Limit theorem
Chebyshev’s inequality
\begin{align}
{\sigma ^2} &= \int {{{\left( {x – \mu } \right)}^2}{f_X}\left( x \right)dx} \\
&\ge \int_{ – \infty }^{u – c} {{{\left( {x – \mu } \right)}^2}{f_X}\left( x \right)dx} + \int_{u + c}^\infty {{{\left( {x – \mu } \right)}^2}{f_X}\left( x \right)dx} \\
&\ge {c^2}\int_{ – \infty }^{u – c} {{f_X}\left( x \right)dx} {\rm{ + }}{c^2}\int_{u + c}^\infty {{f_X}\left( x \right)dx} \\
&={c^2}{\rm{P}}\left( {\left| {X – \mu } \right| \ge c} \right)
\end{align}
\[{\rm{P}}\left( {\left| {X – \mu } \right| \ge c} \right) \le \frac{{{\sigma ^2}}}{{{c^2}}} \to {\rm{P}}\left( {\left| {X – \mu } \right| \ge k\sigma } \right) \le \frac{1}{{{k^2}}}\]
Convergence
\[{M_n} = \frac{{{X_1} + \cdots + {X_n}}}{n}\]
\begin{align}
{\rm{E}}\left[ {{M_n}} \right] &= \frac{{{\rm{E}}\left[ {{X_1}} \right] + \cdots + {\rm{E}}\left[ {{X_n}} \right]}}{n} = \frac{{n\mu }}{n} = \mu \\
{\mathop{\rm var}} \left( {{M_n}} \right) &= \frac{{{{\left( {{X_1} – \mu } \right)}^2} + \cdots + {{\left( {{X_n} – \mu } \right)}^2}}}{{{n^2}}} = \frac{{n{\sigma ^2}}}{{{n^2}}} = \frac{{{\sigma ^2}}}{n} \to 0\\
{\rm{P}}\left( {\left| {{M_n} – \mu } \right| \ge \varepsilon } \right) &\le \frac{{{\mathop{\rm var}} \left( {{M_n}} \right)}}{{{\varepsilon ^2}}} = \frac{{{\sigma ^2}}}{{n{\varepsilon ^2}}} \to 0
\end{align}
Example
Bernoulli process \({\sigma _x} = p\left( {1 – p} \right) = \frac{1}{4}\)
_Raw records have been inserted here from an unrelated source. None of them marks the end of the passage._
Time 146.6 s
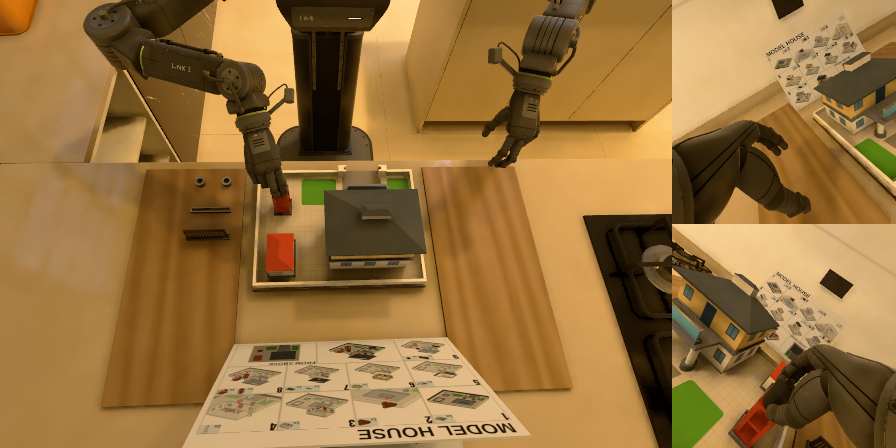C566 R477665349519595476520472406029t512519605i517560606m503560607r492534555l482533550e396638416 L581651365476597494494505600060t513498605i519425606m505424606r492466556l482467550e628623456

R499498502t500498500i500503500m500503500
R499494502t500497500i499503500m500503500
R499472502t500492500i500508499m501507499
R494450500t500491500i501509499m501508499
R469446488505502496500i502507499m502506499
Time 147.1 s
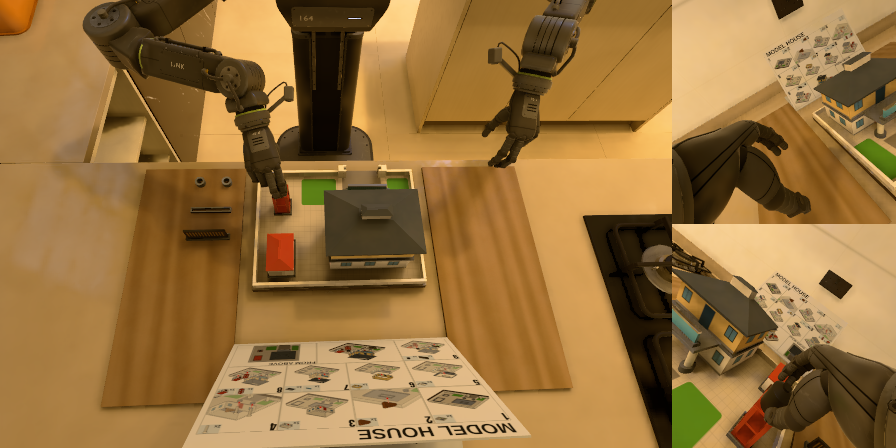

95% confidence of error smaller than 1% \({\rm{P}}\left( {\left| {{M_n} – \mu } \right| \ge 0.01} \right) \le 0.05\)
\begin{align}
{\rm{P}}\left( {\left| {{M_n} – \mu } \right| \ge 0.01} \right) &\le \frac{{\sigma _{{M_n}}^2}}{{{{0.01}^2}}} = \frac{{\sigma _x^2}}{{{{0.01}^2}n}}\\
&\le \frac{1}{{4n{{\left( {0.01} \right)}^2}}} \le 0.05
\end{align}
Scaling of \(M_n\)
\begin{align}
{S_n} = {X_1} + \cdots + {X_n} &\to {\mathop{\rm var}} \left( {{S_n}} \right) = n{\sigma ^2}\\
{M_n} = \frac{{{S_n}}}{n} &\to {\mathop{\rm var}} \left( {{M_n}} \right) = \frac{{{\sigma ^2}}}{n}\\
\frac{{{S_n}}}{{\sqrt n }} &\to {\mathop{\rm var}} \left( {\frac{{{S_n}}}{{\sqrt n }}} \right) = \frac{{{\mathop{\rm var}} \left( {{S_n}} \right)}}{n} = {\sigma ^2}
\end{align}
Central limit theorem
Standardized \({S_n} = {X_1} + \cdots + {X_n}\)
\[{Z_n} = \frac{{{S_n} – {\rm{E}}\left[ {{S_n}} \right]}}{{{\sigma _{{S_n}}}}} = \frac{{{S_n} – n{\rm{E}}\left[ X \right]}}{{\sqrt n \sigma }} \sim N\left( {0,1} \right)\]
\[{\rm{P}}\left( {{Z_n} \le c} \right) \to {\rm{P}}\left( {Z \le c} \right) = \Phi \left( c \right)\]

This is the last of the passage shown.